"Edit may have gone wrong"
John Sandgrounder (1650) 574 posts |
The error messages are a statement of the obvious. No may about it. I have an HTTP server running with its log files stored in RAM Disc. The RAM Disc is shared unprotected. If I look at the files, using !Edit’ on the server system, I see no problems. But, if I look at the files using !Edit on another system with shared access to the files, then !Edit evenually crashes with message “Edit may have gone wrong”. Both systems are on Raspberry Pi running the 5.25 build produced by Colin on 11th May 2018 to fix the issue of key repeats. I see no other problems with this build and the size of the log files does not seem to be relevant although some of them do eventually get quite large. The server is a Pi 2.2 and the other is a Pi 1B+. |
Jeffrey Lee (213) 6048 posts |
If it’s a shared folder, I’d say it’s more likely to be ShareFS than Edit which is going wrong. You might want to give the debugger exception dumps a try – when Edit/ShareFS crashes you should get an annotated stack dump, similar to what’s shown in the ZeroPain logs. |
Timothy Baldwin (184) 242 posts |
Edit, along with many RISC OS programs first reads the size of a file, allocates memory, then reads the entire file. If the file increases in size between reading the size and reading contents, then memory used by the memory allocator will be overwritten. On the Linux port, attempting to load Edit’s wimpslot into Edit reliably causes causes Edit to quit after reporting “EFAULT” (from the filing system with unfinished error handling) and “Flex Memory Error”. If the HTTP server runs as a wimp task then it is safe locally as it can’t lengthen the log files whilst Edit is opening it |
John Sandgrounder (1650) 574 posts |
That sounds very plausible.

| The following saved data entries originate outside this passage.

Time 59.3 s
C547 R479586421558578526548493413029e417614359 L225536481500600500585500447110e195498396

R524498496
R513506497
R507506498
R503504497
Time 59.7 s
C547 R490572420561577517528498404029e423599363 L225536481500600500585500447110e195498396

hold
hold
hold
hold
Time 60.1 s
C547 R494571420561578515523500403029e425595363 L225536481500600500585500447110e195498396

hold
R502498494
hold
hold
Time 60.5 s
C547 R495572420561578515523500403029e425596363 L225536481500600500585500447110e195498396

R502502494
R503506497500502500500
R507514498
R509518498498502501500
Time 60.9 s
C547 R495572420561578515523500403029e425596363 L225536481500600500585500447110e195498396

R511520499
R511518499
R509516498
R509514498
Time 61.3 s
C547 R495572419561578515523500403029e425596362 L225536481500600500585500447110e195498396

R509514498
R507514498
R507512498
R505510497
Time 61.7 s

Perhaps Edit (along with many RISC OS programs) should should read only that part of the file specified by the length amd then check the file size again and report an error if the length has changed. |
Rick Murray (539) 13850 posts |
Ah, that again. :-) Remember, RISC OS is predominantly a single process single user system where FileCore doesn’t like being called when something else is happening, so the chance of a file changing between the two atomic operations of “how big is this file” and “read this file” are slim. That said, two questions come to mind:
1 OS_GBPB |
Chris Mahoney (1684) 2165 posts |
That footnote was not necessary :) |
Timothy Baldwin (184) 242 posts |
This lack of concurrency on a file server can make the problem worse, for example:
Also FileSwitch can return a file length that is up-to 2 seconds out of date.
Using OS_File, txtedit_newwithoptions calls txtfile_insert which calls OS_File 255.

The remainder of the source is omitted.